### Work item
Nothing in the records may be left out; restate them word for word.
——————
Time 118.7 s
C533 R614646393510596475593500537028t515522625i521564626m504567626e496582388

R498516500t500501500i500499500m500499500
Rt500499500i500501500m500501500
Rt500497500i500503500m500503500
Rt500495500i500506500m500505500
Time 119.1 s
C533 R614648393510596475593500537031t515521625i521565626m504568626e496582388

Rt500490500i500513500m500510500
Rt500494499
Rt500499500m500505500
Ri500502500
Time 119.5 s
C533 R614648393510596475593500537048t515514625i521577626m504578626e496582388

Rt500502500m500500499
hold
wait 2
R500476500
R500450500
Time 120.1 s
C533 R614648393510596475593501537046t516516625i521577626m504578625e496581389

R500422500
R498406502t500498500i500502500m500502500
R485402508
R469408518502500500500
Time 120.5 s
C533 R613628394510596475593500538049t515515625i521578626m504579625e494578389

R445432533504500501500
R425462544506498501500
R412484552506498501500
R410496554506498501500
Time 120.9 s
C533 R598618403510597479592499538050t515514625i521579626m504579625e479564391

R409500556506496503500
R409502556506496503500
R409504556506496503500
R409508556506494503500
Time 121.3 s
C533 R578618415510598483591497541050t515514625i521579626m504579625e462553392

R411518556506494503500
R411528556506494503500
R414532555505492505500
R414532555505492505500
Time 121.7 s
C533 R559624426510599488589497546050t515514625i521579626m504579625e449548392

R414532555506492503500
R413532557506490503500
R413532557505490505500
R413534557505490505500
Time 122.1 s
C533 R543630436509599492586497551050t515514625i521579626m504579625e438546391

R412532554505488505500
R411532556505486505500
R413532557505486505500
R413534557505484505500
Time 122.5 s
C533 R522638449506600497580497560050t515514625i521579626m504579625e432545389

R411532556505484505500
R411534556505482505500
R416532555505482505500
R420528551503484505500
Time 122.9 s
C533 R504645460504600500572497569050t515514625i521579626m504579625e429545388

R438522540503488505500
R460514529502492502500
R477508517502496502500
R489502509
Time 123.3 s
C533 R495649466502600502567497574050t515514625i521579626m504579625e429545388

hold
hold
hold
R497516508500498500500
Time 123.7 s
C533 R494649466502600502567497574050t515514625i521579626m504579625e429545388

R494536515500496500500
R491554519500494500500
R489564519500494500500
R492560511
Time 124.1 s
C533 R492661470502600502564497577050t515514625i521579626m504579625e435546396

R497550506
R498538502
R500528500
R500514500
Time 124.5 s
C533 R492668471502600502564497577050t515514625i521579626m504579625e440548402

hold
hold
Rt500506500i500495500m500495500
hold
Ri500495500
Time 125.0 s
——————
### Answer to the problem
Time 118.7 s
C533 R614646393510596475593500537028t515522625i521564626m504567626e496582388

R498516500t500501500i500499500m500499500
Rt500499500i500501500m500501500
Rt500497500i500503500m500503500
Rt500495500i500506500m500505500
Time 119.1 s
C533 R614648393510596475593500537031t515521625i521565626m504568626e496582388

Rt500490500i500513500m500510500
Rt500494499
Rt500499500m500505500
Ri500502500
Time 119.5 s
C533 R614648393510596475593500537048t515514625i521577626m504578626e496582388

Rt500502500m500500499
hold
wait 2
R500476500
R500450500
Time 120.1 s
C533 R614648393510596475593501537046t516516625i521577626m504578625e496581389

R500422500
R498406502t500498500i500502500m500502500
R485402508
R469408518502500500500
Time 120.5 s
C533 R613628394510596475593500538049t515515625i521578626m504579625e494578389

R445432533504500501500
R425462544506498501500
R412484552506498501500
R410496554506498501500
Time 120.9 s
C533 R598618403510597479592499538050t515514625i521579626m504579625e479564391

R409500556506496503500
R409502556506496503500
R409504556506496503500
R409508556506494503500
Time 121.3 s
C533 R578618415510598483591497541050t515514625i521579626m504579625e462553392

R411518556506494503500
R411528556506494503500
R414532555505492505500
R414532555505492505500
Time 121.7 s
C533 R559624426510599488589497546050t515514625i521579626m504579625e449548392

R414532555506492503500
R413532557506490503500
R413532557505490505500
R413534557505490505500
Time 122.1 s
C533 R543630436509599492586497551050t515514625i521579626m504579625e438546391

R412532554505488505500
R411532556505486505500
R413532557505486505500
R413534557505484505500
Time 122.5 s
C533 R522638449506600497580497560050t515514625i521579626m504579625e432545389

R411532556505484505500
R411534556505482505500
R416532555505482505500
R420528551503484505500
Time 122.9 s
C533 R504645460504600500572497569050t515514625i521579626m504579625e429545388

R438522540503488505500
R460514529502492502500
R477508517502496502500
R489502509
Time 123.3 s
C533 R495649466502600502567497574050t515514625i521579626m504579625e429545388

hold
hold
hold
R497516508500498500500
Time 123.7 s
C533 R494649466502600502567497574050t515514625i521579626m504579625e429545388

R494536515500496500500
R491554519500494500500
R489564519500494500500
R492560511
Time 124.1 s
C533 R492661470502600502564497577050t515514625i521579626m504579625e435546396

R497550506
R498538502
R500528500
R500514500
Time 124.5 s
C533 R492668471502600502564497577050t515514625i521579626m504579625e440548402

hold
hold
Rt500506500i500495500m500495500
hold
Ri500495500
Time 125.0 s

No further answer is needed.